The Northman shook his head. “Starkad’s death will bring Helvin no nearer what lies at his heart; he is oath-bound to take the rule after his father,—so full of fear are they lest quarrels over the inheritance gnaw at the root of the Jarldom. But I will say that I think his rule will prove to be a good thing for the Town, which is now in danger of becoming more lifeless than a bone-heap. From all I have heard of his dislike of making a show of himself and his love of free ways, I have good hopes of him. It has often been in my mind to take service under him when he shall get the leadership. For Starkad I have no respect whatever. It is told that when he was young he was called Starkad the Berserker, and had the most hand in every Viking voyage and man-slaying; but now that the sap has dried in him, and he has put on Olaf the Saint’s religion, he expects all men to live like monks.”
The Skraelling gazed reflectively in the direction of the vanished cavalcade.
“Truth to say, the young braves of my race do not feel much love for the white man,” he said, presently. “He comes among us as one who comes among animals—driving them out to possess himself of their feeding-ground—dealing with them only when he wants profit out of their hides. The grayheads give us counsel to live in peace with the settlers of Norumbega. On the four trading-days of the year when they let us into their walls, they trade us useful things for our furs. But those of us whose teeth are still firm in our jaws do not like it to be led in as white men’s cows are led in to be milked, then turned out to pasture, the bars put up behind them.”

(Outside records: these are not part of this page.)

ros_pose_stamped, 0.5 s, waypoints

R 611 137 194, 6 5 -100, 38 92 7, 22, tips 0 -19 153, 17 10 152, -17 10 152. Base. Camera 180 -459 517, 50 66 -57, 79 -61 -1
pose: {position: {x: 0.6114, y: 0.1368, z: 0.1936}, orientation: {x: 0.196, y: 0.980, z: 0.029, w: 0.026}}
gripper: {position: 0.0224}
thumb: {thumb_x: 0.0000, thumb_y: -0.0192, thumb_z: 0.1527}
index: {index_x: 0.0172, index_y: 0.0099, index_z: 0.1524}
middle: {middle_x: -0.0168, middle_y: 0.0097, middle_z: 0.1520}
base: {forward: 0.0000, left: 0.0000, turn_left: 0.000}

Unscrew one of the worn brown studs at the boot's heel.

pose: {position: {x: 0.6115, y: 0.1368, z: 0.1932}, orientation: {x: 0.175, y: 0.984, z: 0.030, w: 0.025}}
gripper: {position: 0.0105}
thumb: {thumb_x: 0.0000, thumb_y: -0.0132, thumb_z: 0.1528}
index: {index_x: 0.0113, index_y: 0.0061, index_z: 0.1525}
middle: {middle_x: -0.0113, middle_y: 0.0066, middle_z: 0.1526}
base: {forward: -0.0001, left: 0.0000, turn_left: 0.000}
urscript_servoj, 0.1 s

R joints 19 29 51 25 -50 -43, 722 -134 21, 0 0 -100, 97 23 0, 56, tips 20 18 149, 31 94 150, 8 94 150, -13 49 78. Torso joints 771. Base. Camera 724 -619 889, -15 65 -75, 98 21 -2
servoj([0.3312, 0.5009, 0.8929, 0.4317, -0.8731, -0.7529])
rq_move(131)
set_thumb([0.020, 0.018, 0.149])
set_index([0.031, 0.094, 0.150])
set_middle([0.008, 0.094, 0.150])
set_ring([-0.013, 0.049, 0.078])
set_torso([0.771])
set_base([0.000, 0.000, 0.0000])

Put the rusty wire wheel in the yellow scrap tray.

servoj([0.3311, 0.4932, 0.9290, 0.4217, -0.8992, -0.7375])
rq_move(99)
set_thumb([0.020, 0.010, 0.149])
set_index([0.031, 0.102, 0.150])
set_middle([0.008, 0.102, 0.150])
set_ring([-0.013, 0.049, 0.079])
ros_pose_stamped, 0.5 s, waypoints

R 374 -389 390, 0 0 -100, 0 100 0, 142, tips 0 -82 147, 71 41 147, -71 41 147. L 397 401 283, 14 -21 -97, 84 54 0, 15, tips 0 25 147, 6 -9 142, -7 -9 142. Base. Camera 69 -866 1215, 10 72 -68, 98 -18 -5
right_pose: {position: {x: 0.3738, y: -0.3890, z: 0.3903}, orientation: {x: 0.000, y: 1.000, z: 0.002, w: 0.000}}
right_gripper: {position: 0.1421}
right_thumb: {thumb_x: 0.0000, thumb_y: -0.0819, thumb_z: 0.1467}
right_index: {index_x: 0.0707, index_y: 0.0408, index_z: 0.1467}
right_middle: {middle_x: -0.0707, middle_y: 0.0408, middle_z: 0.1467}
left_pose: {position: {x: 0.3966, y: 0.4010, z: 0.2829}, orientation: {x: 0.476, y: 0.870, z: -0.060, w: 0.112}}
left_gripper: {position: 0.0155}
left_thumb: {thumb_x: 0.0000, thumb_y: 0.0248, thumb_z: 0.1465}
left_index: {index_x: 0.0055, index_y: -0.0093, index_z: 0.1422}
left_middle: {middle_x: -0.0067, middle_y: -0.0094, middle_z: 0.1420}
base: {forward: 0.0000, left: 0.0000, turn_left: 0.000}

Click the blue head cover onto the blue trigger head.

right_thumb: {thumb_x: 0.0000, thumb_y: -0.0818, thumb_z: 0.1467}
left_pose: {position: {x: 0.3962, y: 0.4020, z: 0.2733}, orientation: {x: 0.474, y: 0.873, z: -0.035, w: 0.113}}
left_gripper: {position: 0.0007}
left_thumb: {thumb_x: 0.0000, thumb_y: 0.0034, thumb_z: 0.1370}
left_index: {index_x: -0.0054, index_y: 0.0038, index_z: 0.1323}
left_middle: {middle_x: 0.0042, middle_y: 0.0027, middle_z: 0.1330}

Straightening, he stood a bronze image of wounded pride. The young forester, as he bent to fasten one of his moccasin-strings, looked up at him understandingly. The softening feature of the Northman’s face was his eyes, deep blue as an evening sky, under level brows, broad and dark. When the thong was tied, he put out a hand and rested it on his companion’s bare shoulder.
“Judge not, brother, all of the white race from the behavior of one overbearing old man. It seems to me as if your people and my people should dwell together like sons of one father. Our hands are equally open to a friend, and no less hard-clinched against a foe; and you do not surpass us much in freedom and fearing nothing. When it has befallen the other white men to see the wonder of your woodcraft as I have seen it, and to be sheltered and fed by your hospitality as I have been, there will be much awanting if they do not hold you as high in honor as I do.”
Unbending gravely, the born heir of the forest laid his hand upon the breast of the forest’s adopted son.
“I know good of you; I will try to believe good of your people,” he said. “Come back with me now, brother. The lodge of the sachem, my father, is open to you. Always open to you.”
A second time the Northman shook his head. “That cannot be, comrade, for I came up here to learn a trap secret from an old huntsman, and having got it, I must hasten back and put it to use before I forget it. Do you on your side bear in mind, when next you paddle your bark-boat near the island, that the Tower will offer heartier welcome to none than to you.”
His hand fell from the bronze shoulder to the bronze palm, and with a strong clasp the two men parted,—the red man to melt into the russet shades beside them, the forester to go forward in the wake of the hunting party.
Had it blazed its path with axes, the cavalcade would scarcely have left a plainer track. Wherever foot and hoof had failed to print themselves on the path of leathery leaves, there was always the clew of a bruised lichen or a fern with a broken spine. Swinging along easily, mile after mile, the forester devoted his superfluous breath to humming scraps of melody and his alert eye to reading the fantastic runes. Here a bleeding tangle of wild grape-vine stretched out plundered hands. Yonder a long golden hair, floating like fairy gossamer from a low-growing limb, showed how the forest had exacted weregeld. Still farther on, a patch of flattened moss and ploughed-up earth told sly tales of a horseman brought low. When he came at last to the place where his road branched westward from theirs, he yielded the rune-page with regret.